Su figura decisiva sería el expresidente Juan Manuel Santos.

Esta tendencia es consciente de la necesidad de terminar la corrupción que afecta a todas las instituciones (incluidos los cuarteles que aparecen vinculados a múltiples formas de guerra sucia y en la corrupción.) Esa tendencia se declara dispuesta a llevar a cabo el Acuerdo de Paz de La Habana (algo que contribuiría a la desmovilización de las guerrillas que aún persisten en el país, al parecer dispuestas a dejar las armas si el Estado cumple lo pactado).

La izquierda (que oscila entre grupos tradicionales de tendencia marxista y socialdemócratas más o menos radicales) coincide en muchos aspectos con el centro y presentaría como candidato a Gustavo Petro, quien ya obtuvo ocho millones de votos en las elecciones anteriores.

Esta coincidencia en el diagnóstico y en las reformas necesarias haría factible el acuerdo centro-izquierda que falló antes e hizo posible la victoria  del actual mandatario, Ivan Duque, a la sombra de su mentor, Uribe Vélez que es quien realmente manda.

Sin excluir la aplicación de otras reformas igualmente necesarias, si se consideraran tan solo los puntos centrales del Acuerdo de Paz, se puede constatar cómo su aplicación redundaría en una real democratización y en la modernización del orden social colombiano.
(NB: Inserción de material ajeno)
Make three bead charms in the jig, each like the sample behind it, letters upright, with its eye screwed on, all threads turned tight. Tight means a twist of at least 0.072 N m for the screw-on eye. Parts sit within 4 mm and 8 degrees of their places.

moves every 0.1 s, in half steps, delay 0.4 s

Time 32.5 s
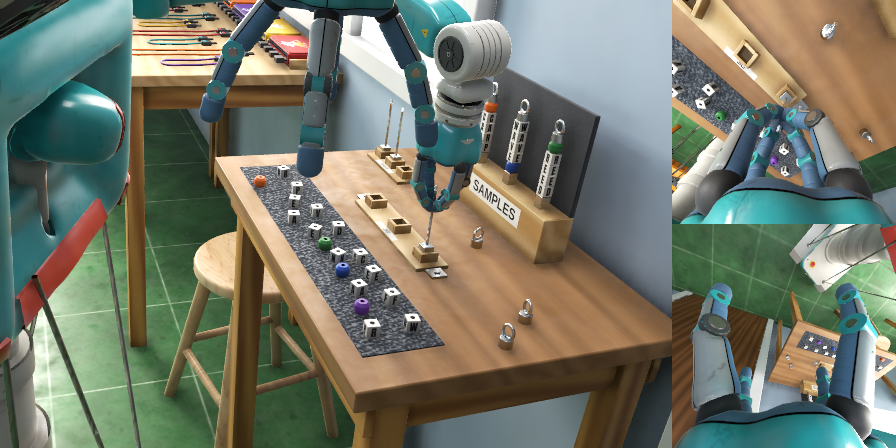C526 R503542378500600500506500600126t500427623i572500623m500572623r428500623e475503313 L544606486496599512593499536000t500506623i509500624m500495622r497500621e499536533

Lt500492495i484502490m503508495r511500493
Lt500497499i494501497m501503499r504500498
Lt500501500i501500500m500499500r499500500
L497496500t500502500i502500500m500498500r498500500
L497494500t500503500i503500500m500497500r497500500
Colombia luchando por paz. Foto de Leon Hernandez / Flickr. Liencia Creative Commons.

En efecto, cambiaría el campo, nacería otro sistema político-electoral, moderno y, sobre todo democrático, y el país podría realizar una catarsis colectiva para superar una violencia que le ha acompañado siempre, desde su nacimiento como nación independiente.
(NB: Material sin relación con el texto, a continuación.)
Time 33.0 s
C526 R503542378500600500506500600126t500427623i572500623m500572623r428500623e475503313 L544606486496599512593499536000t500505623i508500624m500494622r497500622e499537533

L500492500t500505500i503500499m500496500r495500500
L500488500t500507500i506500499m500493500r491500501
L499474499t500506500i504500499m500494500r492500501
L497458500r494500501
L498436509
No solo se trataría de devolver a los millones de campesinos las tierras expropiadas por el latifundio y la violencia sino de impulsar al mismo tiempo la soberanía alimentaria.

No tiene justificación alguna que las mejores tierras se dediquen hoy a la ganadería extensiva mientras Colombia importa alimentos que se pueden producir en el país. La reforma agraria implicaría entonces obligar a la gran propiedad tradicional a modernizarse y a orientarse sobre todo al mercado interno de alimentos y materias primas.
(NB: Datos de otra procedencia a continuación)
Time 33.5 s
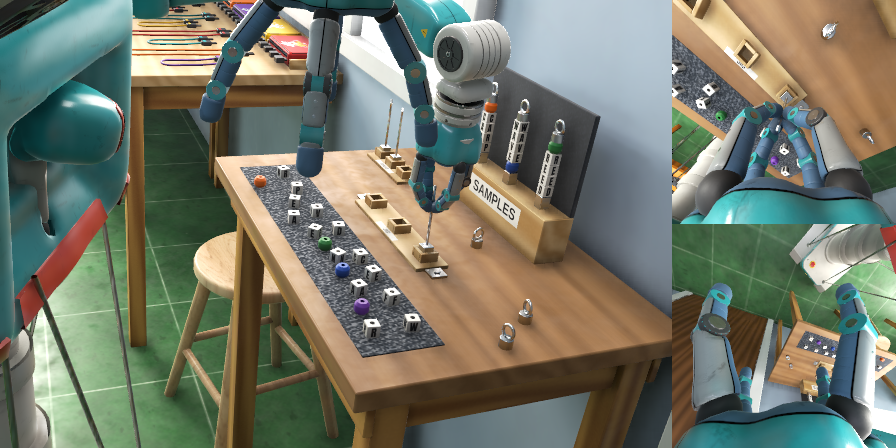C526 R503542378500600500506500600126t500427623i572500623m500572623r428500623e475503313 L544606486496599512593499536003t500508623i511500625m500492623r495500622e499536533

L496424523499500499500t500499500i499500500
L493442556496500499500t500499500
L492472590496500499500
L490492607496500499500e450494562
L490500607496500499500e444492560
Las medidas proteccionistas resultan indispensables. Son más o menos las mismas que utilizan las naciones metropolitanas para defender su propia producción.

En la reforma rural sería decisiva una política nueva en relación a la producción de psicotrópicos. Poner fin a la llamada “guerra contra las drogas” dejaría sin empleo a muchas miles de familia pero los programas de reforma agraria permitirían ofrecer soluciones viables.

Terminar con esa pesadilla también disminuiría notoriamente el gasto militar desmesurado que tiene actualmente el país, haría innecesaria la presencia de tropas extranjeras y dejaría en manos del gobierno recursos económicos nada desdeñables precisamente para hacer realidad la modernización del campo colombiano.

Terminar el negocio del narcotráfico es la mejor solución para eliminarlo.

Foto: Pixabay

Poner fin a las formas atrasadas de tenencia de la tierra (latifundio) debilitaría a la clase terrateniente que es precisamente la más violenta y más ligada a las formas de delincuencia que hacen imposible la paz en los campos.

La pactada reforma política, en términos de modernizar y sobre todo de democratizar el sistema electoral pondría punto final al poder omnímodo de esas castas rurales y provincianas que en casi nada contribuyen a la economía nacional pero si son una carga insoportable en cualquier proyecto  nacional serio.

La Jurisdicción Especial para la Paz (JEP)- tal vez el único punto destacable del Acuerdo con las FARC-EP que ha conseguido funcionar a pesar de todo el sabotaje de la derecha- muestra los valiosos aportes de ese ejercicio de catarsis colectiva que se produce cuando los guerrilleros reconocen públicamente los excesos cometidos durante el más de medio siglo de conflicto, una catarsis que sería mucho mayor y más efectiva si por parte de militares y policías ese reconocimiento público de los delitos cometidos no se limitara a muy pocos oficiales y se centrara en la tropa de base.

Lo ideal sería, por supuesto que en el banquillo de los acusados aparecieran no solo los ejecutores sino los inspiradores políticos y beneficiarios económicos de esa violencia que ha enfrentado a soldado y guerrillero, en tantos casos, campesino pobre contra campesino pobre. Los ricos no van a la guerra.